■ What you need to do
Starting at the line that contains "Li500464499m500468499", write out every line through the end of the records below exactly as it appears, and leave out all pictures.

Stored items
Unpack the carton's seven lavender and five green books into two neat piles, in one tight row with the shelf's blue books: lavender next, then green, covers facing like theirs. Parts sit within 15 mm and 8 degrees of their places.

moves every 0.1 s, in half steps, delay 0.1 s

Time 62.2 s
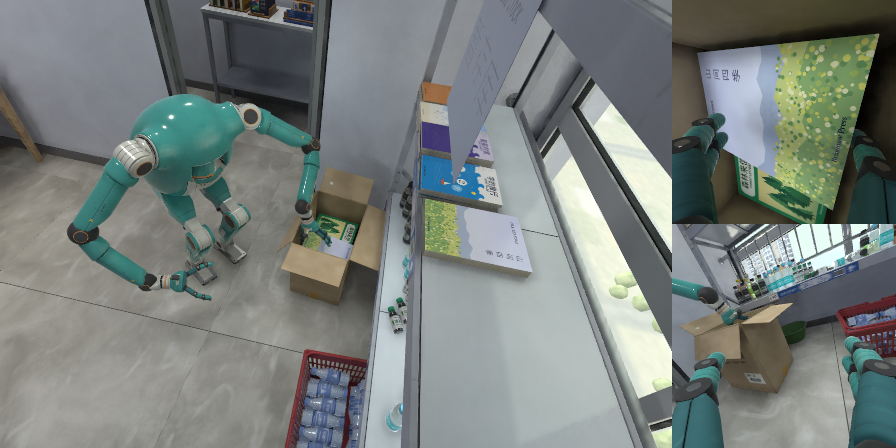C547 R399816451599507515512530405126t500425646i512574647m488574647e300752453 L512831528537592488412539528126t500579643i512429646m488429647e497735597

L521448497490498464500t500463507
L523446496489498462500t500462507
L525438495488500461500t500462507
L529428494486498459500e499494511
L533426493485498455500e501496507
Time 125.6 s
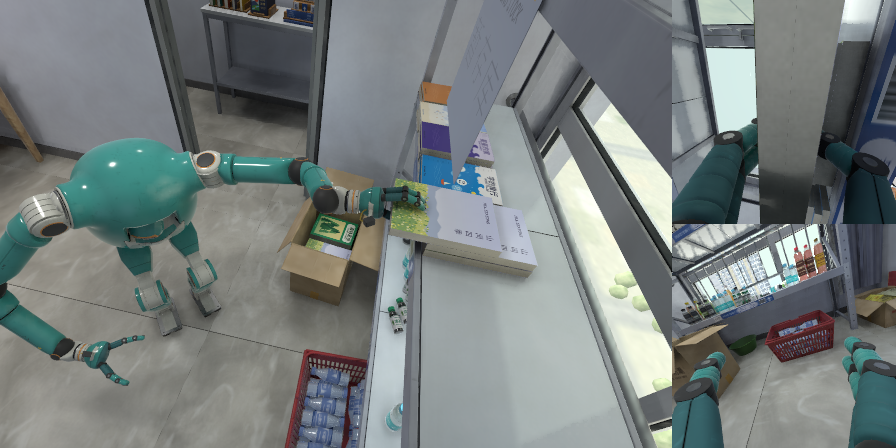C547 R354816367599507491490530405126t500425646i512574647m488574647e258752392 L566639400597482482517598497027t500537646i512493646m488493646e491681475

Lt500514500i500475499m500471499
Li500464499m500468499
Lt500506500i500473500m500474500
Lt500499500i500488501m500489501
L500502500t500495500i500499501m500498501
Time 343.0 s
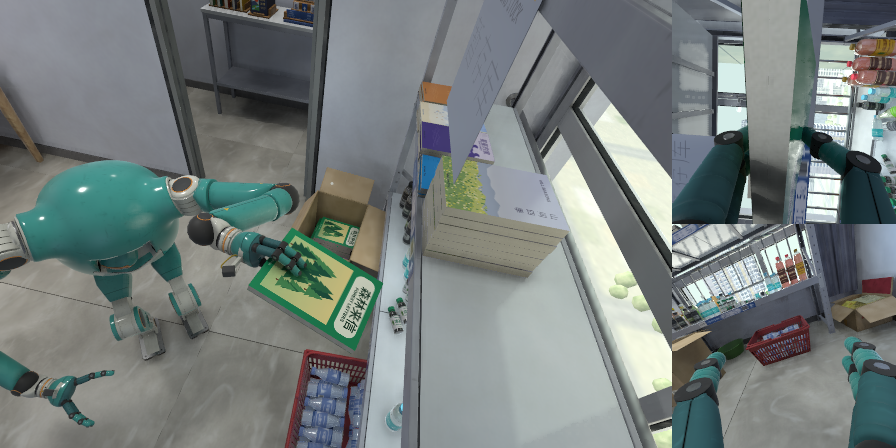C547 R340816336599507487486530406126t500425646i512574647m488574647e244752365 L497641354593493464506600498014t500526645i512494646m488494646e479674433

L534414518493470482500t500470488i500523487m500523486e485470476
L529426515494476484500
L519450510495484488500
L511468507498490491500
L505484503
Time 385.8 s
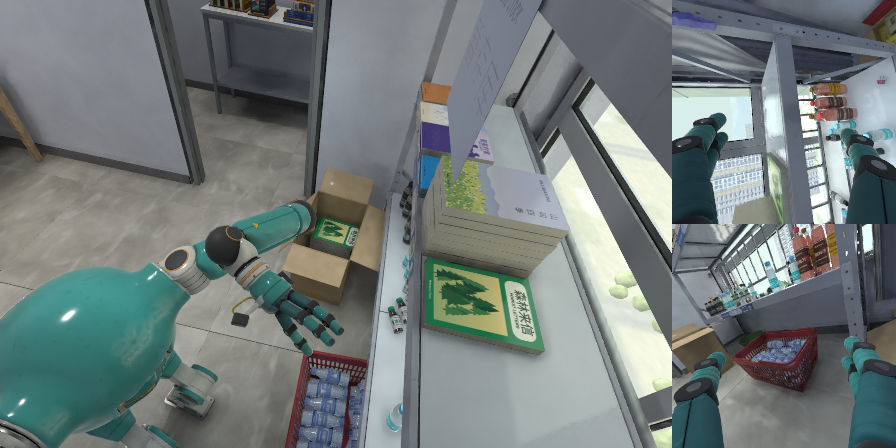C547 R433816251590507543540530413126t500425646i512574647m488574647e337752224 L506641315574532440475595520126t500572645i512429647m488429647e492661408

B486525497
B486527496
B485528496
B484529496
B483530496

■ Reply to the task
Li500464499m500468499
Lt500506500i500473500m500474500
Lt500499500i500488501m500489501
L500502500t500495500i500499501m500498501
Time 343.0 s
C547 R340816336599507487486530406126t500425646i512574647m488574647e244752365 L497641354593493464506600498014t500526645i512494646m488494646e479674433

L534414518493470482500t500470488i500523487m500523486e485470476
L529426515494476484500
L519450510495484488500
L511468507498490491500
L505484503
Time 385.8 s
C547 R433816251590507543540530413126t500425646i512574647m488574647e337752224 L506641315574532440475595520126t500572645i512429647m488429647e492661408

B486525497
B486527496
B485528496
B484529496
B483530496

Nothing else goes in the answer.